Suite à la commande du Président de Région Ary Chalus sur l’évolution institutionnelle de la Guadeloupe, le Conseil Économique, Social et Environnemental Régional (CESER) a rendu ses conclusions. Ce rapport ne se contente pas d’analyser les textes, il propose une véritable feuille de route opérationnelle pour garantir la réussite de ce projet de territoire.
Remis le 25 mars 2026, le rapport du CESER élaboré avec le soutien des CÉSER de Martinique, de Guyane, de Corse notamment, analyse les quatre résolutions du Congrès de 2025. Si le projet est jugé « audacieux », l’assemblée consultative insiste sur le « facteur humain » et la « capabilité » de l’administration à absorber ces nouvelles compétences.
Sur la répartition des pouvoirs, le CESER alerte sur l’incompatibilité de la proposition actuelle avec l’article 73 de la Constitution.
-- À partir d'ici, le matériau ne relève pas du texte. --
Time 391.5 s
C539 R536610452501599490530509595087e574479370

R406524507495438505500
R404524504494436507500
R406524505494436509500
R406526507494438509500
Il préconise plutôt une autonomie encadrée par loi organique, s’inspirant du modèle corse. Côté finances, l’aspiration à une autonomie fiscale est qualifiée de « chantier colossal » présentant des risques juridiques vis-à-vis du droit européen.
Enfin, la fusion-création de la collectivité unique présente des risques organisationnels majeurs, citant les précédents en Martinique. Le CESER recommande une transition progressive et sécurisée, plaçant le dialogue social et un projet économique clair au centre de la réussite.
Lors de l’Assemblée Générale de CESER de France, Christophe Wacher, le Président du CESER Guadeloupe a rappelé que trois territoires ultramarins ont déjà évolué : Saint‑Barthélemy (article 74) et Guyane / Martinique (assemblée unique, article 73) et que lors du référendum de 2003, 76 % des habitants s’étaient déclarés défavorables au projet institutionnel, tout en rappelant la dimension des enjeux :
- La mise en place d’une dotation globale de compensation annuelle, estimée entre 600 millions et 1,5 milliard.
- Une évolution vers une assemblée unique : 60 élus proposés (contre 42 au conseil régional et 46 au conseil départemental aujourd’hui).